There was of course a whole load of bands that we missed due to scheduling problems, toilet queues, tiredness or just down and out laziness these include; Portastatic, Black Mountain, Spititualised, DJ Yoda, Shannon Wright, The Apples in Stereo, Wilco, The Klaxons, Slint.........
So was it worth it? After all what with tickets, hotel, restaurants, drink and travel it must have cost me about a months salary. Well the answer is yes, it's a great festival set on an original site in one of the worlds best towns and with a really good atmosphere, if next years line up is anywhere near as tempting I'll be back.

P.S. I have a little confession to make, I had decided to provide Sound Of The Suburbs with original photos from Primavera 2007 and so had taken my trusty camera along with me. And believe me I had taken some more than decent snaps, the problem was that Saturday morning I was fiddling arround with the camera deleting images that wer obviouly no good when by error or pure stupidity I reformated the disc which is the same a deleting everything. Immediatley I realised what I had done, so gutted was I left my camera in the hotel room Saturday night. This means that the photos here come from different sources you can look at the rest of their galleries here and here.
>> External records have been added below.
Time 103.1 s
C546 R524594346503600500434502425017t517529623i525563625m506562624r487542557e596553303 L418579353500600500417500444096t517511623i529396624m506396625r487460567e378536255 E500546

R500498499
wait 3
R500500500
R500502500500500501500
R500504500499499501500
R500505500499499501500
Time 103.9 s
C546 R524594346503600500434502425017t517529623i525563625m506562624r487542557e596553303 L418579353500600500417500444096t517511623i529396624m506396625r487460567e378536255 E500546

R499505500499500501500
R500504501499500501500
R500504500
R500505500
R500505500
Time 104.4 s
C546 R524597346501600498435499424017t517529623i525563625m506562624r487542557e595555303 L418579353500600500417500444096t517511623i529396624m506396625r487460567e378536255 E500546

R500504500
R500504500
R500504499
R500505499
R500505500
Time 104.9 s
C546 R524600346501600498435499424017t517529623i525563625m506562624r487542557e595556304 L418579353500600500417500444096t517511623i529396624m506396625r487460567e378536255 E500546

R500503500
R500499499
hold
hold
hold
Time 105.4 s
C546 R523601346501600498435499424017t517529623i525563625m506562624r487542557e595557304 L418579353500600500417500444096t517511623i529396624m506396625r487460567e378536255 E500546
I would have asked for permision, honest, but my Spanish is terrible, anyway thanks for the immages guys!

Tuesday, June 05, 2007


Peel Sessions 56

When you're my age after the party is the pay back, as far as I am concerned a little bit of sleep should put things to rights, though unfortunately where I work they appear to think I am some kind of superman as no one did much of my work while was away and so I have a whole week to catch up with, thanks guys! I shall report back with my thoughts concerning Primavera sound 2007 in a few days.
I guess many of you have often wondered what today's rich and famous were up to before they slipped into super tax bracket, well in the days before Pop Idol when reality TV meant the news or documentaries, those that wanted to climb the ladder of musical fame served a sort of apprenticeship that is otherwise known as paying ones dues. What in effect this meant was years of trailing the length and breadth of the land in the back of a battered transit van, playing what is affectionately known as the toilet circuit and if you were really lucky maybe playing support slots where you lost money and all of this was done while surviving on next to nothing and eating whatever was offered to you. This is what people mean when they talk about the good old days! As is our custom the first out of the hatch each week is from a Peel Session and this time from a band that was to feature a carrot topped vocalist that would go onto world domination - Mick Hucknal - yes before he started bombarding our ears with his syrupy soul make overs he used to front a post punk band. The Frantic Elevators were one of many bands that were to be launched upon the world in the wake of the punk earthquake that was to shake the almost Victorian Manchester of the late '70's firmly into the 20th century. They played a rough edged interpretation of rhythm and blues that was quirky enough to win them friends on the developing post punk scene. Between 1979 and 1982 they released 4 singles on as many different labels, that have long been in the realms of collectors shops. The band were invited down to London twice in 1981, February and September, 'Hunchback Of Notre Dame' is taken from the first session. Should you be interested in listening to more from the band there was a six track compilation that has been released several different times, different name, different sleeve, same track list, that is currently easily available from Amazon Market Place for less than £2.00. By 1983 Mick Hucknal had decided that enough dues had been paid and so quit the band and played under the banner of different Red names before hitting gold with Simply Red, yes it was just like in the fairy story, fame and fortune were just around the corner and in 1985 they scored that all important first US hit with their rather good cover of the Valentine Brothers 'Money's Too Tight To Mention'. Peelie was not to invite Mick Hucknal's new project to record a session!